For Against Abstain Broker Non-Votes
269,283,340 1,370,827 128,897 25,793,966

Hilary E. Ackermann:

For Against Abstain Broker Non-Votes
264,111,844 6,515,177 156,043 25,793,966

Arcilia C. Acosta:

For Against Abstain Broker Non-Votes
268,560,083 1,861,611 361,370 25,793,966

Gavin R. Baiera:

For Against Abstain Broker Non-Votes
269,039,548 1,579,462 164,054 25,793,966

Paul M. Barbas:

For Against Abstain Broker Non-Votes
269,010,580 1,619,704 152,780 25,793,966

James A. Burke:

For Against Abstain Broker Nonvotes
269,724,846 915,738 142,480 25,793,966

Lisa Crutchfield:

For Against Abstain Broker Non-Votes
269,104,486 1,521,601 156,977 25,793,966

Julie A. Lagacy:

For Against Abstain Broker Non-Votes
267,984,657 2,616,571 181,836 25,793,966

John W. (Bill) Pitesa:

For Against Abstain Broker Non-Votes
270,322,901 328,245 131,918 25,793,966

John R. (J. R.) Sult:

For Against Abstain Broker Non-Votes
268,998,862 1,650,626 133,575 25,793,966

Robert C. Walters:

For Against Abstain Broker Non-Votes
270,273,455 354,347 155,262 25,793,966

As a result, Scott B. Helm, Hilary E. Ackermann, Arcilia C. Acosta, Gavin R. Baiera, Paul M. Barbas, James A. Burke, Lisa Crutchfield, Julie A. Lagacy, John W. (Bill) Pitesa, John R. (J. R.) Sult, and Robert C. Walters were elected to the Board.

Proposal Two - Approval, on an Advisory Basis, of 2024 Named Executive Officer Compensation.Voting results were as follows:

For

Against

Abstain

Broker Non-Votes

262,998,299 7,462,968 321,797 25,793,966

As a result, the 2024 compensation of the named executive officers was approved on an advisory basis.

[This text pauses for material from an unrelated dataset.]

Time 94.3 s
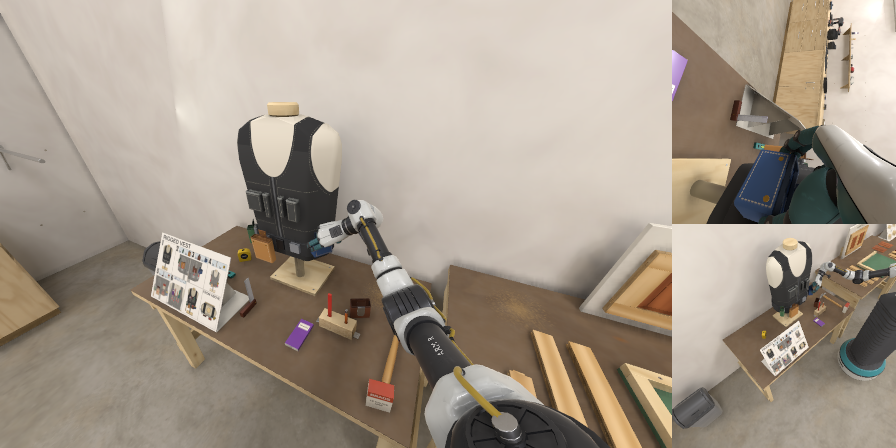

Proposal Three - Approval of an Amendment to the Company's Restated Certificate of Incorporation to provide for the exculpation of officers as permitted by Delaware law.Voting results were as follows:

For

Against

Abstain

Broker Nonvotes

244,327,268 26,307,519 148,277 25,793,967

As a result, the amendment to the Company's Restated Certificate of Incorporation to provide for the exculpation of officers as permitted by Delaware law was approved.

Proposal Four - Approval of an Amendment to the Company's Restated Certificate of Incorporation to repeal provisions relating to the waiver of corporate opportunities in favor of former principal stockholders of the Company.Voting results were as follows:

For

Against

Abstain

Broker Non-Votes

268,683,117 1,891,520 208,426 25,793,967

As a result, the amendment to the Company's Restated Certificate of Incorporation to repeal provisions relating to the waiver of corporate opportunities in favor of former principal stockholders of the Company was approved.

Proposal Five- Approval of an Amendment to the Company's Restated Certificate of Incorporation to remove supermajority voting standards. Voting results were as follows:

For

Against

Abstain

Broker Non-Votes

268,362,390 2,238,453 182,220 25,793,967

As a result, the amendment to the Company's Restated Certificate of Incorporation to remove supermajority voting standards was approved.

Proposal Six - Approval of the Company's 2025 Employee Stock Purchase Plan.Voting results were as follows:

For

Against

Abstain

Broker Non-Votes

269,996,050 658,870 128,144 25,793,966

As a result, the Company's 2025 Employee Stock Purchase Plan was approved.

Proposal Seven - Ratification of the Appointment of Deloitte & Touche LLP as the Company's Independent Registered Public Accounting Firm for the Year Ending December 31, 2025.Voting results were as follows:

For

Against

Abstain

289,344,039 7,107,898 125,094

As a result, the Company's appointment of Deloitte & Touche LLP as the Company's independent registered public accounting firm for the year ending December 31, 2025 was ratified.